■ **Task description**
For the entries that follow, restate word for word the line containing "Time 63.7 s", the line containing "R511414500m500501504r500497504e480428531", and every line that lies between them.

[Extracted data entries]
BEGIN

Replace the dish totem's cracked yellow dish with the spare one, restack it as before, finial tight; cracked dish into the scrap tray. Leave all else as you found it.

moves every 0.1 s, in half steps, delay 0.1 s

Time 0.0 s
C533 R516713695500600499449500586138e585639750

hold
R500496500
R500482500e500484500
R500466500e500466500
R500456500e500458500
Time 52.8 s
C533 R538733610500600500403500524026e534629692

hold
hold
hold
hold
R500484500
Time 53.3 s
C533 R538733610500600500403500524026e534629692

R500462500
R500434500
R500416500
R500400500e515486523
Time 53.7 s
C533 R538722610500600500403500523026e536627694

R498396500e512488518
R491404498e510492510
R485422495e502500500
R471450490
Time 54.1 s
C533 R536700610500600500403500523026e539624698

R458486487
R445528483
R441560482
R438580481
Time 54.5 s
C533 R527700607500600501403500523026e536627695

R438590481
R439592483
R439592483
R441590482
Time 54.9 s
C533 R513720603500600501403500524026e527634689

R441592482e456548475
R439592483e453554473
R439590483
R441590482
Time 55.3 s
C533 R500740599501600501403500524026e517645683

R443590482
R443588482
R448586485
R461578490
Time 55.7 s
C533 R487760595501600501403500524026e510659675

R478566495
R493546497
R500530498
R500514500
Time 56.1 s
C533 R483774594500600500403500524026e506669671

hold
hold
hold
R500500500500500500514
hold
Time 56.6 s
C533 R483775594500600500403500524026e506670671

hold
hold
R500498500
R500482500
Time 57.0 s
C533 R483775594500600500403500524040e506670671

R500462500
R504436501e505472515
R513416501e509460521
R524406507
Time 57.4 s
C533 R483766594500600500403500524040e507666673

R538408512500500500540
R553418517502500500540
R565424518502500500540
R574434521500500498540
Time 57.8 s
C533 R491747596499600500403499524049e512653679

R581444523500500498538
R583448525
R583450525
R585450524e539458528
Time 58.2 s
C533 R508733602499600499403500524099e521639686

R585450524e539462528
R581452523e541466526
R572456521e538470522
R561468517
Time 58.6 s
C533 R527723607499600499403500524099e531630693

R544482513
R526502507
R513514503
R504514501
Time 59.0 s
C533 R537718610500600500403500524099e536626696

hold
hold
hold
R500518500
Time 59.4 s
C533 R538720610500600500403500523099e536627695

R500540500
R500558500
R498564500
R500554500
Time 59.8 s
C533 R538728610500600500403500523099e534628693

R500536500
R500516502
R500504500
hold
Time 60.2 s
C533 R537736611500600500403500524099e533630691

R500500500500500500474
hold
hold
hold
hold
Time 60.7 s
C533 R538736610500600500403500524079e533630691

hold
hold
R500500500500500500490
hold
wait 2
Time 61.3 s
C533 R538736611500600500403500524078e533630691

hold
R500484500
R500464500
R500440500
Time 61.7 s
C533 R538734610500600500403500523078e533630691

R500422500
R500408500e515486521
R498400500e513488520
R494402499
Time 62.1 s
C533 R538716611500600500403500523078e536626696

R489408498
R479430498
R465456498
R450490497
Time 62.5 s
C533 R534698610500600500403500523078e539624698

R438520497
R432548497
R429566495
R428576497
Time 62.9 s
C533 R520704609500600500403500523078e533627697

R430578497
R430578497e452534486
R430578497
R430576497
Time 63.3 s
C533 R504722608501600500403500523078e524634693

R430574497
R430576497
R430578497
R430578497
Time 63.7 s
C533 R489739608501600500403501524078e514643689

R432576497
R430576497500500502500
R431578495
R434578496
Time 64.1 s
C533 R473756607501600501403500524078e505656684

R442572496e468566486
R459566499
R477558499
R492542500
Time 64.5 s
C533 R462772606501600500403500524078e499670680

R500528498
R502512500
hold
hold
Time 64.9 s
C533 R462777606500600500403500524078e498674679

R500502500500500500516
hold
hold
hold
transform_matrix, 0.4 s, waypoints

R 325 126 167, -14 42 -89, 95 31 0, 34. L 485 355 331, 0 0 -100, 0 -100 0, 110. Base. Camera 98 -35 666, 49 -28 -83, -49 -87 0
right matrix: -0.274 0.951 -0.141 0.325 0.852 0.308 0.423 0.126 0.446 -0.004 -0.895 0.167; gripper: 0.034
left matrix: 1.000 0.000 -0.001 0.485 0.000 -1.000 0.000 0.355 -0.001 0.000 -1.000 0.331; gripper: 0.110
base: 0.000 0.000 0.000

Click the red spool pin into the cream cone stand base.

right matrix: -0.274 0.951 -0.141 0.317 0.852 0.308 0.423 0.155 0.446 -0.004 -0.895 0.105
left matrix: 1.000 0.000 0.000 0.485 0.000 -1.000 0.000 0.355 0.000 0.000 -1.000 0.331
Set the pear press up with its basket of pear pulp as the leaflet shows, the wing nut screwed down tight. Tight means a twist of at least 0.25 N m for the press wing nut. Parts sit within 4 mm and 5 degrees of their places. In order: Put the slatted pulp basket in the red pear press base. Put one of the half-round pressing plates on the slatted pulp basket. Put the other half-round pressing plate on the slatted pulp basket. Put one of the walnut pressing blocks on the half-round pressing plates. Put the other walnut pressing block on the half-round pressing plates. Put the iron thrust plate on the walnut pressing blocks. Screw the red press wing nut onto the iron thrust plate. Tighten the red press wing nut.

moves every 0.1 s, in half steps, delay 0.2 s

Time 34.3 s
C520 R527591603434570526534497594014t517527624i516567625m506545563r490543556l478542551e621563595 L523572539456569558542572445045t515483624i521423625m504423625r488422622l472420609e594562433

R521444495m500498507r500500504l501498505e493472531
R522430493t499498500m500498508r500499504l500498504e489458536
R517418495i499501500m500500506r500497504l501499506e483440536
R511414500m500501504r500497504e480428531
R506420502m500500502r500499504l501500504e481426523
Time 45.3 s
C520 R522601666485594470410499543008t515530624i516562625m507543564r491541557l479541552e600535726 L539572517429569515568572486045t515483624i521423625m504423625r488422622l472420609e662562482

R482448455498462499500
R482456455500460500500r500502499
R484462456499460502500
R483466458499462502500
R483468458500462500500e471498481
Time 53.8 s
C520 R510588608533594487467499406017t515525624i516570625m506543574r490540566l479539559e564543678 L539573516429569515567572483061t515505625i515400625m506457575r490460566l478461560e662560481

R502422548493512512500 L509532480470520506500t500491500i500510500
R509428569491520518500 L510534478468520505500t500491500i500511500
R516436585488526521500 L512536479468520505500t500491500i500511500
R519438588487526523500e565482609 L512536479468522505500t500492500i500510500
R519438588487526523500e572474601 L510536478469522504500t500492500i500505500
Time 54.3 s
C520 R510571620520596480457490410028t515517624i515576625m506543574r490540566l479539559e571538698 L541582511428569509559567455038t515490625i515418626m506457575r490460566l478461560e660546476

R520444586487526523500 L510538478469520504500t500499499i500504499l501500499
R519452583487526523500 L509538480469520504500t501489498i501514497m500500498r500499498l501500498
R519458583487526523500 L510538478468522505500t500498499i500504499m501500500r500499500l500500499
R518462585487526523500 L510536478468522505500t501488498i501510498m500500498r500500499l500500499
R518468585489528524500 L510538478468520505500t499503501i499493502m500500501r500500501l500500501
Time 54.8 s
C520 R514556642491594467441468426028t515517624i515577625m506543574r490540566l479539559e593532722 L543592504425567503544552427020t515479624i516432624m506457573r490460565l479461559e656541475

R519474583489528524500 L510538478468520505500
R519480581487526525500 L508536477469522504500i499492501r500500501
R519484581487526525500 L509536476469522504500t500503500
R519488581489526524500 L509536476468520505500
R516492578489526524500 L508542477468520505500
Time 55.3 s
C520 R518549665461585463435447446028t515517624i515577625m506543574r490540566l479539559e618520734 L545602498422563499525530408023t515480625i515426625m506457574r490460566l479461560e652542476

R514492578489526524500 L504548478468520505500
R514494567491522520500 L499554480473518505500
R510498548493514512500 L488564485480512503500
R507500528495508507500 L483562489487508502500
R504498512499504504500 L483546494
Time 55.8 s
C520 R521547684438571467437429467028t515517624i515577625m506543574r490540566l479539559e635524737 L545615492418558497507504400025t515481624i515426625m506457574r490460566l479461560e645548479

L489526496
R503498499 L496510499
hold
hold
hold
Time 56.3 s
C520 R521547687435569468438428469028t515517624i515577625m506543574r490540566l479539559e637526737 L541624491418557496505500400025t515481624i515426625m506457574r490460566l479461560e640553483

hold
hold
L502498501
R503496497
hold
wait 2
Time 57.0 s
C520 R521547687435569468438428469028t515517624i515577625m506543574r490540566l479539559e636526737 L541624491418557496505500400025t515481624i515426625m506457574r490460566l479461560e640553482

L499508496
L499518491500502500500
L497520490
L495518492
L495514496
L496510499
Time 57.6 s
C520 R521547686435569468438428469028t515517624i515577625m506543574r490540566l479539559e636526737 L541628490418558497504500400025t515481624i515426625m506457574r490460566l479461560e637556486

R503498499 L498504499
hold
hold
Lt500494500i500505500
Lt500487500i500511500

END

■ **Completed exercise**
Time 63.7 s
C533 R489739608501600500403501524078e514643689

R432576497
R430576497500500502500
R431578495
R434578496
Time 64.1 s
C533 R473756607501600501403500524078e505656684

R442572496e468566486
R459566499
R477558499
R492542500
Time 64.5 s
C533 R462772606501600500403500524078e499670680

R500528498
R502512500
hold
hold
Time 64.9 s
C533 R462777606500600500403500524078e498674679

R500502500500500500516
hold
hold
hold
transform_matrix, 0.4 s, waypoints

R 325 126 167, -14 42 -89, 95 31 0, 34. L 485 355 331, 0 0 -100, 0 -100 0, 110. Base. Camera 98 -35 666, 49 -28 -83, -49 -87 0
right matrix: -0.274 0.951 -0.141 0.325 0.852 0.308 0.423 0.126 0.446 -0.004 -0.895 0.167; gripper: 0.034
left matrix: 1.000 0.000 -0.001 0.485 0.000 -1.000 0.000 0.355 -0.001 0.000 -1.000 0.331; gripper: 0.110
base: 0.000 0.000 0.000

Click the red spool pin into the cream cone stand base.

right matrix: -0.274 0.951 -0.141 0.317 0.852 0.308 0.423 0.155 0.446 -0.004 -0.895 0.105
left matrix: 1.000 0.000 0.000 0.485 0.000 -1.000 0.000 0.355 0.000 0.000 -1.000 0.331
Set the pear press up with its basket of pear pulp as the leaflet shows, the wing nut screwed down tight. Tight means a twist of at least 0.25 N m for the press wing nut. Parts sit within 4 mm and 5 degrees of their places. In order: Put the slatted pulp basket in the red pear press base. Put one of the half-round pressing plates on the slatted pulp basket. Put the other half-round pressing plate on the slatted pulp basket. Put one of the walnut pressing blocks on the half-round pressing plates. Put the other walnut pressing block on the half-round pressing plates. Put the iron thrust plate on the walnut pressing blocks. Screw the red press wing nut onto the iron thrust plate. Tighten the red press wing nut.

moves every 0.1 s, in half steps, delay 0.2 s

Time 34.3 s
C520 R527591603434570526534497594014t517527624i516567625m506545563r490543556l478542551e621563595 L523572539456569558542572445045t515483624i521423625m504423625r488422622l472420609e594562433

R521444495m500498507r500500504l501498505e493472531
R522430493t499498500m500498508r500499504l500498504e489458536
R517418495i499501500m500500506r500497504l501499506e483440536
R511414500m500501504r500497504e480428531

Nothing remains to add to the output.